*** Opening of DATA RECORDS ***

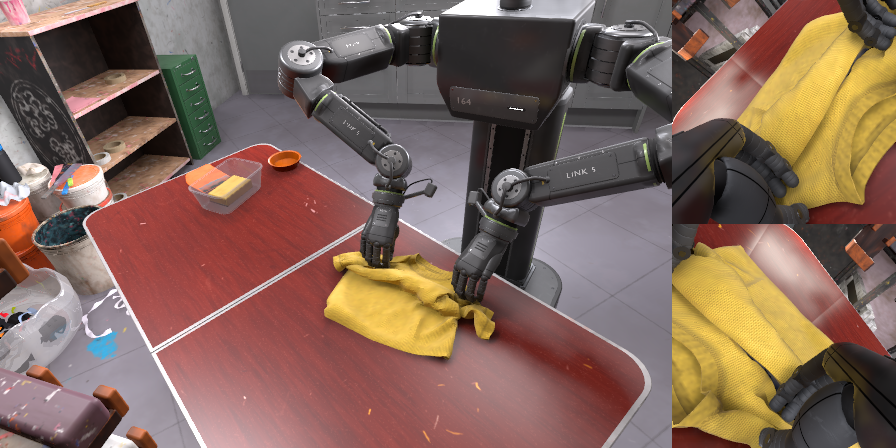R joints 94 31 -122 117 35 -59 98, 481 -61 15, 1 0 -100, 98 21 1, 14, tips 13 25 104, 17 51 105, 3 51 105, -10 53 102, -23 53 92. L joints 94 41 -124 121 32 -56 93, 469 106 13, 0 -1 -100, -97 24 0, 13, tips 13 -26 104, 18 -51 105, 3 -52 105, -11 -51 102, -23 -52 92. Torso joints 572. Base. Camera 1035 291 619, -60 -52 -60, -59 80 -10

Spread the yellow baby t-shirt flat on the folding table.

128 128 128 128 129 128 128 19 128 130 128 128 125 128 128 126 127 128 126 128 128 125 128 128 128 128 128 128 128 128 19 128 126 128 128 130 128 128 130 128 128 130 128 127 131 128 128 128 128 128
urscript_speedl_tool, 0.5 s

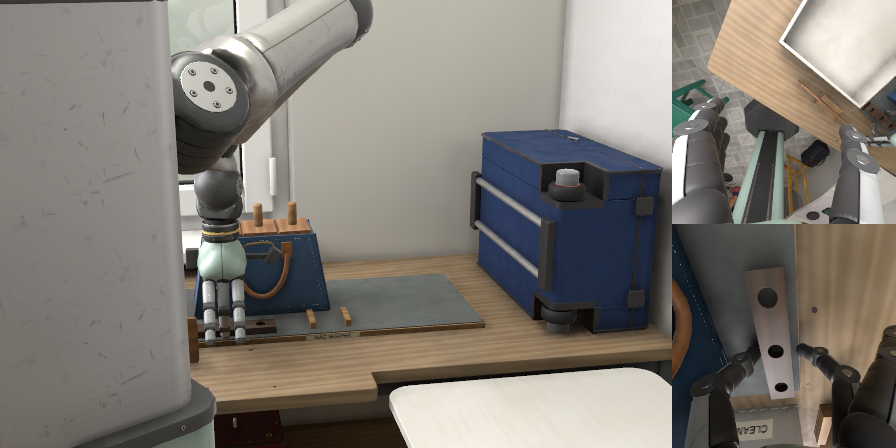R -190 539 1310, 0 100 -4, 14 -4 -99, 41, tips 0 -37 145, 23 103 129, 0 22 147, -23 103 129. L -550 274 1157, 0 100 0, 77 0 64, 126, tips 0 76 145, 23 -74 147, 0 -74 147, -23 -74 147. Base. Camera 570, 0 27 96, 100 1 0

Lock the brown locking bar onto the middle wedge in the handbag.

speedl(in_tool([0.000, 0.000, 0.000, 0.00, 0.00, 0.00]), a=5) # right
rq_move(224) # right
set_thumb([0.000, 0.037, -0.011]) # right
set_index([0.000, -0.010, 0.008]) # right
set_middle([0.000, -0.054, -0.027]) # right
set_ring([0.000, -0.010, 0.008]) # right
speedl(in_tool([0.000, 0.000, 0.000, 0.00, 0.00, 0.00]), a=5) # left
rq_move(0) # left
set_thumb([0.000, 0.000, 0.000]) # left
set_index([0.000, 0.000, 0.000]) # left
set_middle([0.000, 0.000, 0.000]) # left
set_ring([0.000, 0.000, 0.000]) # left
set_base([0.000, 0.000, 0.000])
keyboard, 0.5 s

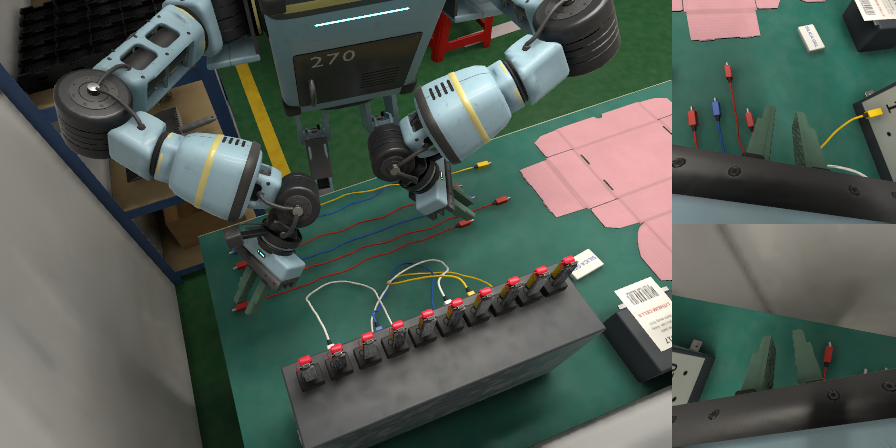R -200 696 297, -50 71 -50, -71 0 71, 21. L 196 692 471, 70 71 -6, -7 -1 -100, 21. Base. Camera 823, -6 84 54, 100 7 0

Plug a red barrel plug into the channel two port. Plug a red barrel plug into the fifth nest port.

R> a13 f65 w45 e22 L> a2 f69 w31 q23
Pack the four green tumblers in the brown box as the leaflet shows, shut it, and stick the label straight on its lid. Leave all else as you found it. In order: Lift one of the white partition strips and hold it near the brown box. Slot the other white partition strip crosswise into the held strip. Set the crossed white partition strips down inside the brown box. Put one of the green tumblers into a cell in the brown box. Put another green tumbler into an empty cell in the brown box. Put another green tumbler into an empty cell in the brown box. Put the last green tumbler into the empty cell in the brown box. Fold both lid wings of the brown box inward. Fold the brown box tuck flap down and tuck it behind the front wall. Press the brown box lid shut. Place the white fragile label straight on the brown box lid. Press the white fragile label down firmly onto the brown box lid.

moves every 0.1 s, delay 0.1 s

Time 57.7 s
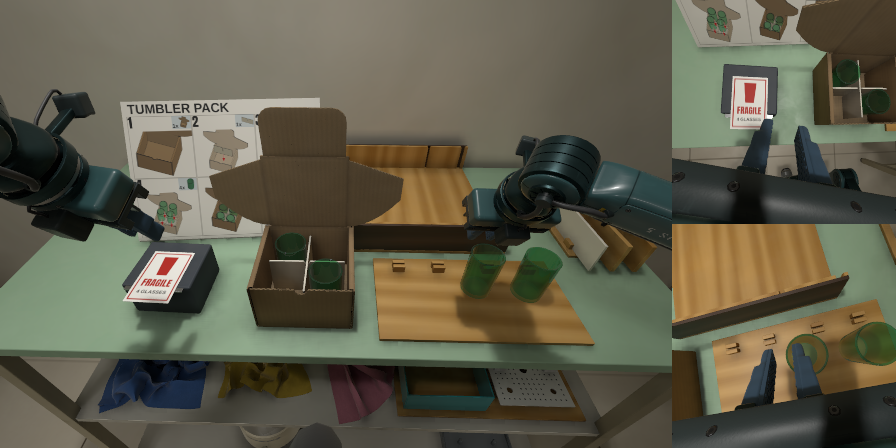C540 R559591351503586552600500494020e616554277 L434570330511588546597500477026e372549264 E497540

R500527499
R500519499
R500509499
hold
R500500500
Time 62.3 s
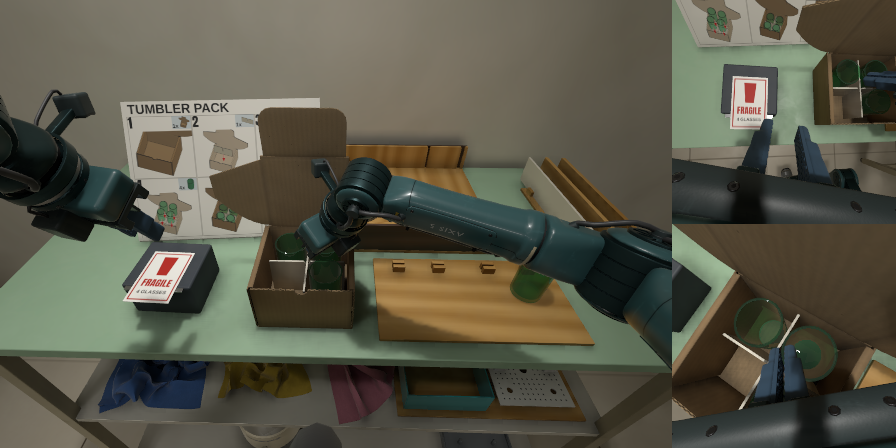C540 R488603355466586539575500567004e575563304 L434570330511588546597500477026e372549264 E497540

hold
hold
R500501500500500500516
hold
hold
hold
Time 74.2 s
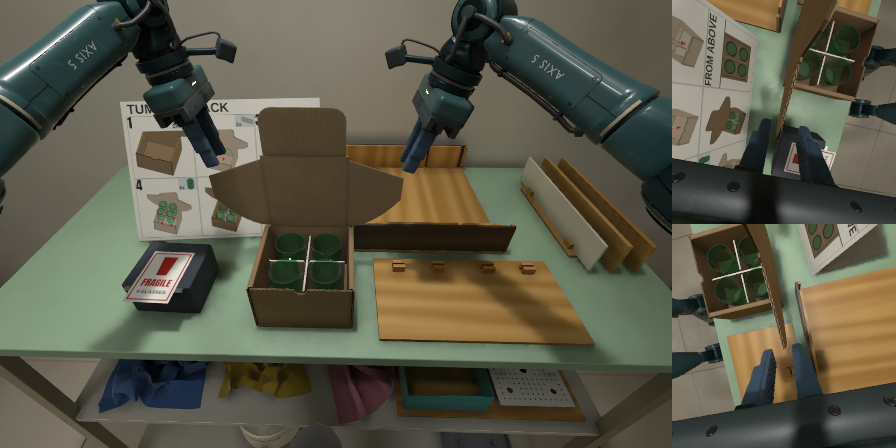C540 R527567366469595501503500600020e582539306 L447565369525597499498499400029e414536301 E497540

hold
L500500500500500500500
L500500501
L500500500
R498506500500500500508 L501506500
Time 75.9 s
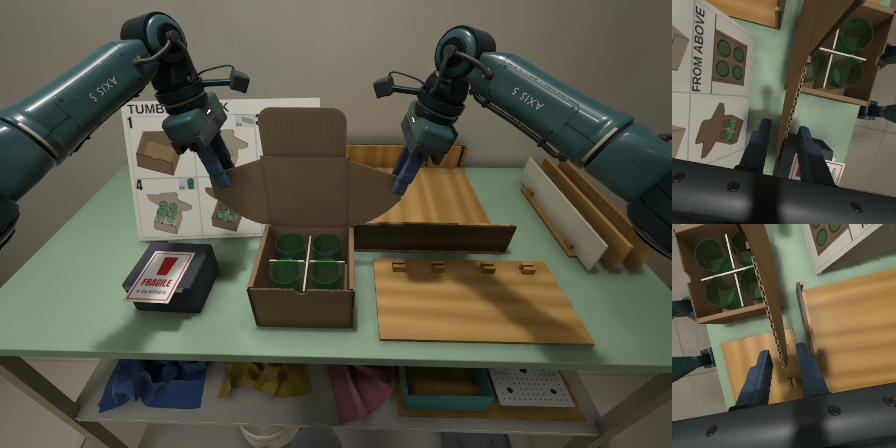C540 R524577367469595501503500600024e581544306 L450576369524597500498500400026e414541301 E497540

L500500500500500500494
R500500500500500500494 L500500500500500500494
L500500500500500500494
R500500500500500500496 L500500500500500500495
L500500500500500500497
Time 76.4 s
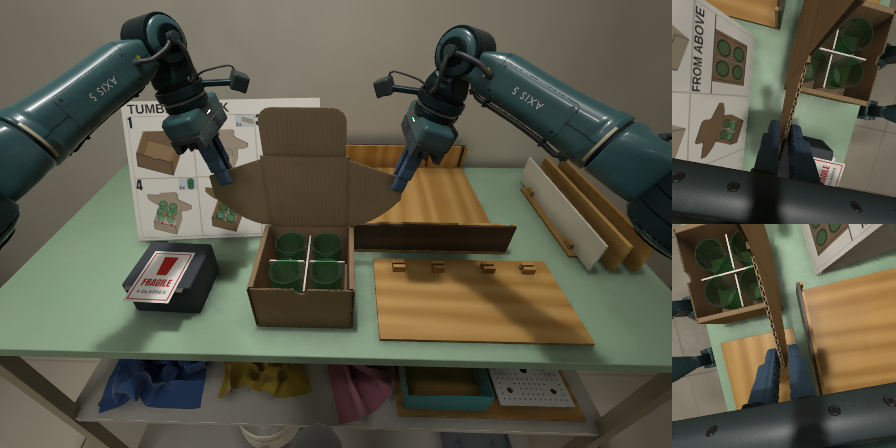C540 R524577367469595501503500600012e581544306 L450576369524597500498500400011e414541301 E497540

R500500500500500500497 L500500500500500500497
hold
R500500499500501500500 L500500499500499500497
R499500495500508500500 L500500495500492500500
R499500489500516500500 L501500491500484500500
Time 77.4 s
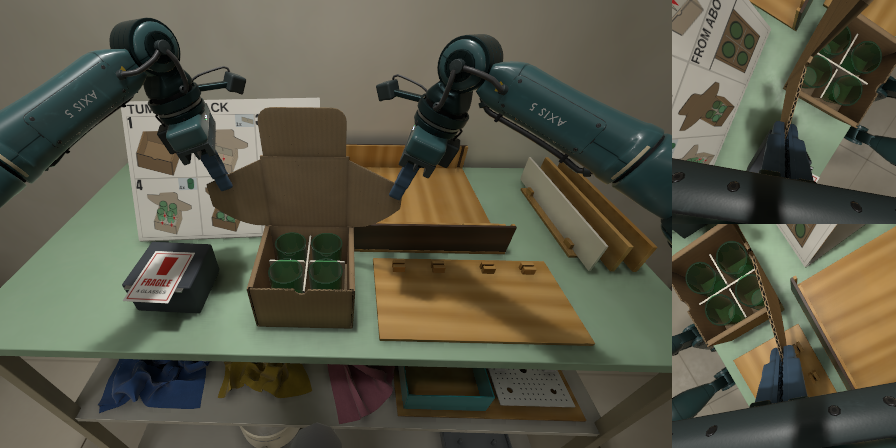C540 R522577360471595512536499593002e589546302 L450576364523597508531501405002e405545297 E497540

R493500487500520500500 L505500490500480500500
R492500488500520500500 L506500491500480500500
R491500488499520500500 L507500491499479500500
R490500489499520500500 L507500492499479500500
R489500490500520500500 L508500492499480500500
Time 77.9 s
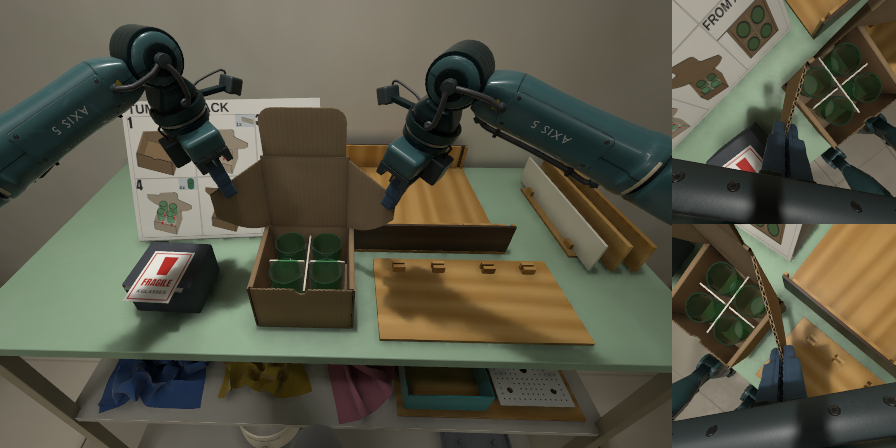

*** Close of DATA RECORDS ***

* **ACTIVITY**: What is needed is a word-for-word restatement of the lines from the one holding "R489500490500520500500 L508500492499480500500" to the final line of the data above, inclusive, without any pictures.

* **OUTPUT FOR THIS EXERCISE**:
R489500490500520500500 L508500492499480500500
Time 77.9 s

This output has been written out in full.